La agroecología no es una moda pasajera: en Argentina lleva al menos treinta años de organización. Movimientos sociales, científicxs y productorxs vienen construyendo una nueva certeza: esta forma de producir nos alimenta mejor, genera trabajo y cuida nuestra salud. También tienen demandas, como la lucha por la tierra y políticas que promuevan otro modelo de agricultura. Paula Serpe y Andrea Sosa recorrieron chacras, hablaron con productores, participaron de verdurazos y, a la vuelta, escribieron esta crónica.

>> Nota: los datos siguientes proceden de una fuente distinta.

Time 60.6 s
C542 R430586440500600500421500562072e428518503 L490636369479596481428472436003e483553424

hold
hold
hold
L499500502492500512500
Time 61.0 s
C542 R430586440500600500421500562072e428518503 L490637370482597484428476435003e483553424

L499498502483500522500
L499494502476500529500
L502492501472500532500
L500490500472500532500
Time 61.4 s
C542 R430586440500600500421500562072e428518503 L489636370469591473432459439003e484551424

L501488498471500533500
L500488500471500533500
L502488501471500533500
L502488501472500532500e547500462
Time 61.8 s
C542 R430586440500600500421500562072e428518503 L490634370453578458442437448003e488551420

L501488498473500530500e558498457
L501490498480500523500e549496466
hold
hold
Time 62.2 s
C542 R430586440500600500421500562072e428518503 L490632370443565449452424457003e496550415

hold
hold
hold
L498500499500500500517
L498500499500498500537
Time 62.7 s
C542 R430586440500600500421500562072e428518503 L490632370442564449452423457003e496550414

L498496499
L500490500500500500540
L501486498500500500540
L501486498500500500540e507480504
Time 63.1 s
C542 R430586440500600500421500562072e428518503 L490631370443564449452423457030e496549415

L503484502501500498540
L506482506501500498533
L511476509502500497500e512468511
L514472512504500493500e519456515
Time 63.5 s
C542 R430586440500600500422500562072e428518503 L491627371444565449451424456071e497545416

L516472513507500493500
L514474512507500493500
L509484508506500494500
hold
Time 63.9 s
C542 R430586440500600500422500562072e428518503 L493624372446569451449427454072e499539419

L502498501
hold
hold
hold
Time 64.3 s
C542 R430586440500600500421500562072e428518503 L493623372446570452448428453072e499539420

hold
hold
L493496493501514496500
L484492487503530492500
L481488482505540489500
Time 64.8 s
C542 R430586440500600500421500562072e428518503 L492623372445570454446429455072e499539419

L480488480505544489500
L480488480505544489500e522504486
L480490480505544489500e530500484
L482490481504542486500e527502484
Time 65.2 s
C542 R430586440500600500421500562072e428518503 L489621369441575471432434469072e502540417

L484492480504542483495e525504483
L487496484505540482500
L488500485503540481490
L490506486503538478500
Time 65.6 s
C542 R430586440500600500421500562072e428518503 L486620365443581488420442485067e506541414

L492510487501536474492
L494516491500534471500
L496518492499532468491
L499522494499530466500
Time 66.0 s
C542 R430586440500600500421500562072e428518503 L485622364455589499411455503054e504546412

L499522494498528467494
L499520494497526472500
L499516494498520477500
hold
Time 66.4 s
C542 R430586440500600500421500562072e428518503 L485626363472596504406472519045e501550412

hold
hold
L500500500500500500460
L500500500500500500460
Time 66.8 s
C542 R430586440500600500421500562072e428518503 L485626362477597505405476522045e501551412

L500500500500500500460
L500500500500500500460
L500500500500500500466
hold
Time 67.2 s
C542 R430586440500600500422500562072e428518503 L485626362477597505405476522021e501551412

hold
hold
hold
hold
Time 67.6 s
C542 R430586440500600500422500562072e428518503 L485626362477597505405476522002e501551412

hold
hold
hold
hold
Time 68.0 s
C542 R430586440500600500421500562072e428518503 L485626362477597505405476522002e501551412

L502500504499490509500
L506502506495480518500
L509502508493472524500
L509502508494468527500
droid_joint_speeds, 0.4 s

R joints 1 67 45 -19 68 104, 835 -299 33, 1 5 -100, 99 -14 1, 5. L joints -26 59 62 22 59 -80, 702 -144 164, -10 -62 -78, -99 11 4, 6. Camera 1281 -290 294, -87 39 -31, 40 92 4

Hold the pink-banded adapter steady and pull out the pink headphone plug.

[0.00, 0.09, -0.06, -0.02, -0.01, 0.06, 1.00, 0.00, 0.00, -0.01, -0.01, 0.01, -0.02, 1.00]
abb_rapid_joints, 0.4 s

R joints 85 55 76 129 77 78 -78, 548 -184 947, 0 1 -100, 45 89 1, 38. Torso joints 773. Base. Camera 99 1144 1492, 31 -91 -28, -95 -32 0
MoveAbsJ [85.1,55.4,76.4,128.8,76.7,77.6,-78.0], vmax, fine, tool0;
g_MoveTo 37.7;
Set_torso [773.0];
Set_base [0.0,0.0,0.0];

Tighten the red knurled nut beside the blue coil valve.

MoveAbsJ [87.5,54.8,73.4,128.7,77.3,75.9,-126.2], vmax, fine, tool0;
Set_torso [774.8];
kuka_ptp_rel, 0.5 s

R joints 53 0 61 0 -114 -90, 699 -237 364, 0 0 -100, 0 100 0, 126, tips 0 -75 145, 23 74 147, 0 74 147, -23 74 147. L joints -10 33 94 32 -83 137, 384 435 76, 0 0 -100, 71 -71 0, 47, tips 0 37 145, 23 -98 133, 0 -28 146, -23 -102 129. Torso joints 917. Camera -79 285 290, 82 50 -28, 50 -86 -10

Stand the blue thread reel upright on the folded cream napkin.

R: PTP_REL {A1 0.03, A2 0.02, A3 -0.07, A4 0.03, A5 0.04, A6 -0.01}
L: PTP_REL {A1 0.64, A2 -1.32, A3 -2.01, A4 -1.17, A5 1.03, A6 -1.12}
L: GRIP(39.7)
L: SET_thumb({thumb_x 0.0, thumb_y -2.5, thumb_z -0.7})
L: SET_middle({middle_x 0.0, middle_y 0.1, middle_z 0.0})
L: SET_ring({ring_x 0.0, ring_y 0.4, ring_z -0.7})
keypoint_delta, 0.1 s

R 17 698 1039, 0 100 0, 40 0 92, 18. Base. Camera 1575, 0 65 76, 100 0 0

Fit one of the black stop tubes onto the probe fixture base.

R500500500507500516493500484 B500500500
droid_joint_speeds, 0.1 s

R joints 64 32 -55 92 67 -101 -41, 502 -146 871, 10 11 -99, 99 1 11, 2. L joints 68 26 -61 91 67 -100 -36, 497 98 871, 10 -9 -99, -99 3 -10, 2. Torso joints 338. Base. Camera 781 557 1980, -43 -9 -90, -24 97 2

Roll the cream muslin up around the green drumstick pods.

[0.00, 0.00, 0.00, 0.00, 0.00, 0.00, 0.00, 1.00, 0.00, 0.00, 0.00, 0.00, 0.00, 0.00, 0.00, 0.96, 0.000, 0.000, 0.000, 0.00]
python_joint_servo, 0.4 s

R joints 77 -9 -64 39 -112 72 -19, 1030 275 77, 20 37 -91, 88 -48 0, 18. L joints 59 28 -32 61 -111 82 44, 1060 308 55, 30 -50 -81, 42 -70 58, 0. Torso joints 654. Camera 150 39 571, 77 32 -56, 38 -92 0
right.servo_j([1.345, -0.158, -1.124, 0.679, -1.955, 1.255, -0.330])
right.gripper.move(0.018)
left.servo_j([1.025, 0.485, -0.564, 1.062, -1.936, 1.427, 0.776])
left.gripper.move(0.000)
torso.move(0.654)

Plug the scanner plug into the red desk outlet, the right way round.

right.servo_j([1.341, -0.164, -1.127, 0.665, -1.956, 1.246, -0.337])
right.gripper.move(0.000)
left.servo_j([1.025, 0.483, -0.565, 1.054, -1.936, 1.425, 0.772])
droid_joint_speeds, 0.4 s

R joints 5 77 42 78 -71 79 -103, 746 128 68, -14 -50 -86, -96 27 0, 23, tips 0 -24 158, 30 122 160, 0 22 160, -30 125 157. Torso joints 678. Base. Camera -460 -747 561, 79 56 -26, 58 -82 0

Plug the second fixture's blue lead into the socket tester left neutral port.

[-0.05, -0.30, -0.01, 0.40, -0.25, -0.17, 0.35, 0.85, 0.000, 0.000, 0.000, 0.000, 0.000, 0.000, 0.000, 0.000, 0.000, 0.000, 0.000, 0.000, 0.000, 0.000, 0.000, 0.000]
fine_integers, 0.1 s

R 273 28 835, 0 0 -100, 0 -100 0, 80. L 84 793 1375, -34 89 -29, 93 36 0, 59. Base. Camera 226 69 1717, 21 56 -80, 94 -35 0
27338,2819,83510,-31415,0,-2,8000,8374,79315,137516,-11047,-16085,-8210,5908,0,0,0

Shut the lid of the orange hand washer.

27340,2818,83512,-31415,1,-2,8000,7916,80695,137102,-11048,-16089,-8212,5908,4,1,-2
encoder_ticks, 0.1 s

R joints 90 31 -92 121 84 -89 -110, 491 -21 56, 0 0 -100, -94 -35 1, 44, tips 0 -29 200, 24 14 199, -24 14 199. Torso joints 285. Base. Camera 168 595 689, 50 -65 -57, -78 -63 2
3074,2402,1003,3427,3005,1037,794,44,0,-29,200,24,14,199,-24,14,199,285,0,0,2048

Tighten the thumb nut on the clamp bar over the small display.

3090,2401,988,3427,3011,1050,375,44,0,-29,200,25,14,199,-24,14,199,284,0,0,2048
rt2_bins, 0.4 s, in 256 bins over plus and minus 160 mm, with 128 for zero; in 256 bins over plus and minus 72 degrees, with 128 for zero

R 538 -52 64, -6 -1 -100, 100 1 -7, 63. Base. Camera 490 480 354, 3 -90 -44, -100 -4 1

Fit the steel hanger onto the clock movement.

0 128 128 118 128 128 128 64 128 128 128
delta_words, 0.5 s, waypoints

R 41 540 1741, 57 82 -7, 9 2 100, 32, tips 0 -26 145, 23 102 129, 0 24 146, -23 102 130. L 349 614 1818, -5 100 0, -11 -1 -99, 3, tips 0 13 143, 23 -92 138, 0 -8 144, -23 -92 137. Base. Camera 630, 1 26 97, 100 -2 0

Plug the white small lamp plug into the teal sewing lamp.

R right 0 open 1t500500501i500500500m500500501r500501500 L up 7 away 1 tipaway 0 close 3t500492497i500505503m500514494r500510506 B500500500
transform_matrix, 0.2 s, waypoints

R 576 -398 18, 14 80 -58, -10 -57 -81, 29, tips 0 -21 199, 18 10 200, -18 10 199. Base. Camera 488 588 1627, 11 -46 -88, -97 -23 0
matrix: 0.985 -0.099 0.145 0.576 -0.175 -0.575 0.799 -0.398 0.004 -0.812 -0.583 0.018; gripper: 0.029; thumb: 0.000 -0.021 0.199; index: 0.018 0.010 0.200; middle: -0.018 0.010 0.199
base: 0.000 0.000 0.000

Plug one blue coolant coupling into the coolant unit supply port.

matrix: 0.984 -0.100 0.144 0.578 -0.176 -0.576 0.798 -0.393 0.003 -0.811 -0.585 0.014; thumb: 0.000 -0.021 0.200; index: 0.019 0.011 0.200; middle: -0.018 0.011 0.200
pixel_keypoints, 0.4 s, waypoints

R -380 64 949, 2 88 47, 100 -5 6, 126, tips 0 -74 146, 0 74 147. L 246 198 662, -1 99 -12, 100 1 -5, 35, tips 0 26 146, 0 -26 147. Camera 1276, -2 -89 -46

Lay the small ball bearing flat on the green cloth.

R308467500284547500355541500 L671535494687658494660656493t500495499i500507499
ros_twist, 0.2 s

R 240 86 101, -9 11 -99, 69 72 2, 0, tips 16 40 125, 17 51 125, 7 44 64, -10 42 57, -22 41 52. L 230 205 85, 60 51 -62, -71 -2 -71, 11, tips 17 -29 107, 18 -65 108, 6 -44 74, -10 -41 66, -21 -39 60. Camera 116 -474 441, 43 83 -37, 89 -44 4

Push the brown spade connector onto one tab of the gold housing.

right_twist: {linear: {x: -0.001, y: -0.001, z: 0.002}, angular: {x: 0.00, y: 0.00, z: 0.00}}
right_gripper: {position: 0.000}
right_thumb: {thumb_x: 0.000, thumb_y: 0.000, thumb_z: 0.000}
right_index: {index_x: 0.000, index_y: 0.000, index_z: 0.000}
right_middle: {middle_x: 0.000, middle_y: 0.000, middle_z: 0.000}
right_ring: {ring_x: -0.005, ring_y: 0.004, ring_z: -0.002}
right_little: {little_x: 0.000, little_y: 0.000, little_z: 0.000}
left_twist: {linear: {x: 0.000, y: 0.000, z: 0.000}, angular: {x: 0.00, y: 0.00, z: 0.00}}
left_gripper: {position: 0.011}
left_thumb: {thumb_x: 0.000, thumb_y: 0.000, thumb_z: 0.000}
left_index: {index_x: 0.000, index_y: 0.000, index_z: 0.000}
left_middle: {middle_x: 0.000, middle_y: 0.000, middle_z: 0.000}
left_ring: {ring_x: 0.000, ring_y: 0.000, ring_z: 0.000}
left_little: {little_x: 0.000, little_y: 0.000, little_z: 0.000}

Desde que empezó la pandemia, Laura completa cada quince días un formulario online para pedir su bolsón de frutas y verduras agroecológicas. Va a retirarlo a un nodo de comercialización a tres cuadras de su casa, en el barrio de La Paternal. Lo descubrió al comenzar la cuarentena, buscando alimentos sanos y accesibles.

 

La encargada del nodo es Isabel. Tiene cuatro hijes y milita desde hace más de una década en la unidad básica donde entregan los bolsones. Dos veces al mes recibe los formularios, entre ellos el de Laura, y envía los pedidos a las organizaciones de productores. Hace cinco años su grupo encontró en la comercialización de productos agroecológicos una forma de acercar alimentos baratos y sin agroquímicos a la gente del barrio. Se conectaron con la Unión de Trabajadores de la Tierra (UTT) durante un verdurazo, una de esas jornadas en las que productores de alimentos se muestran ante el público urbano y dan a conocer sus demandas donando su producción. A partir de entonces el local de Isabel se transformó en un enlace entre productores y vecinos, que también visitaban las huertas para ver de primera mano lo que compraban en el nodo. Desde marzo, aunque los encuentros se interrumpieron, los pedidos se multiplicaron: pasaron de vender 20 a 100 bolsones cada dos semanas.

 

A la experiencia de Isabel hay que sumar los nuevos nodos autogestivos en otros espacios de militancia, centros culturales, o edificios de departamentos de las grandes urbes. Todos ellos surgieron en estos meses, en tiempos de COVID-19. Sólo la UTT tiene 250 nodos en el AMBA y otros 100 en el resto del país. Junto a otras organizaciones como el MTE-Rural o emprendimientos como la Asociación de Productores Hortícolas de la 1610 (solo para mencionar algunos), comercializan bajo formatos similares alimentos agroecológicos bien antes de que la pandemia los pusiera de moda.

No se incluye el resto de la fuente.